Of course, if fools are confident and researchers honestly state their uncertainty, then the certainty of a statement shows the foolishness of the speaker. If confidence makes the audience believe the speaker is well-informed, then either the audience is irrational in a particular way or believes that the speaker’s confidence is correlated with the precision of the information in the particular dimension being talked about. If the audience has a long history of communication with the speaker, then they may have experience that the speaker is generally truthful, acts similarly across situations and expresses the correct level of confidence on unemotional topics. The audience may fail to notice when the speaker becomes a spreader of conspiracies or becomes emotionally involved in a topic and therefore is trying to persuade, not inform. If the audience is still relatively confident in the speaker’s honesty, then the speaker sways them more by confidence and extreme positions than by admitting uncertainty or a moderate viewpoint.

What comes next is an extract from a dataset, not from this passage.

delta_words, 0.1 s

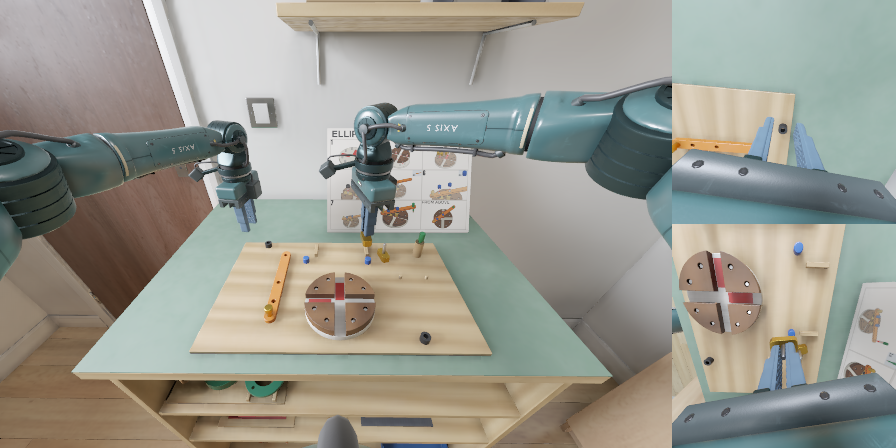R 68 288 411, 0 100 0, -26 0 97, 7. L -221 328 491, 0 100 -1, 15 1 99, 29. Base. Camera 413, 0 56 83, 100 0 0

The communication described above may be modelled as the claimer conveying three-dimensional information with two two-dimensional signals. One dimension of the information is the extent to which the statement is true. For example, how beneficial is a drug or how harmful an additive. A second dimension is how uncertain the truth value of the statement is – whether the drug helps exactly 55% of patients or may help anywhere between 20 and 90%, between which all percentages are equally likely. A third dimension is the minimal attainable level of uncertainty – how much the truth is knowable in this question. This is related to whether some agency is actively hiding the truth or researchers have determined it and are trying to educate the population about it. The second and third dimensions are correlated. The lower is the lowest possible uncertainty, the more certain the truth value of the statement can be. It cannot be more certain than the laws of physics allow.

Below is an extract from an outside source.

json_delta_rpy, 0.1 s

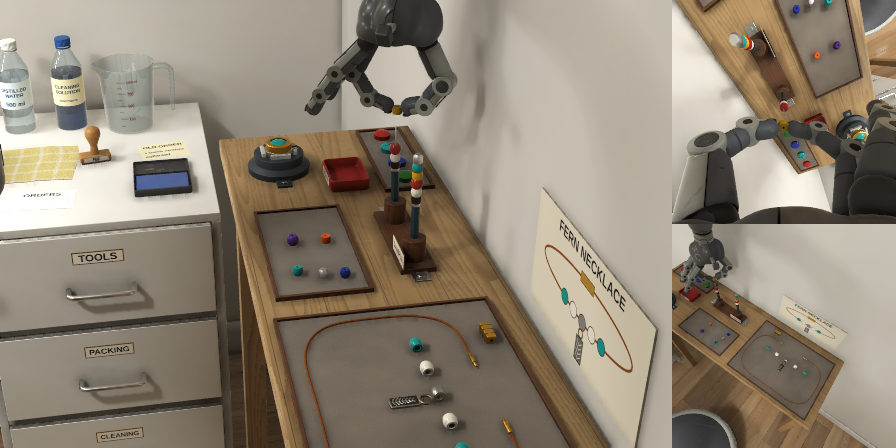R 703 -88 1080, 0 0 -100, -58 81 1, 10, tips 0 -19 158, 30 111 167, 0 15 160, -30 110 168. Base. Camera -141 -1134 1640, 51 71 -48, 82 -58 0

The two dimensions of one signal (the message of the claimer) are the extent to which the statement is true and how certain the claimer is of the truth value. Confidence emphasises that the claimer is certain about the truth value, regardless of whether this value is true or false. The claim itself is the first dimension of the signal. The reason the third dimension of the information is not part of the first signal is that the claim that the truth is unknowable is itself a second claim about the world, i.e. a second two-dimensional signal saying how much some agency is hiding or publicising the truth and how certain the speaker is of the direction and extent of the agency’s activity.

Opinion expressers in (social) media usually choose an extreme value for both dimensions of both signals. They claim some statement about the world is either the ultimate truth or completely false or unknowable and exactly in the middle, not a moderate distance to one side. In the second dimension of both signals, the opinionated people express complete certainty. If the first signal says the statement is true or false, then the second signal is not sent and is not needed, because if there is complete certainty of the truth value of the statement, then the statement must be perfectly knowable. If the first signal says the statement is fifty-fifty (the speaker does not know whether true or false), then in the second signal, the speaker claims that the truth is absolutely not knowable. This excuses the speaker’s claimed lack of knowledge as due to an objective impossibility, instead of the speaker’s limited data and understanding.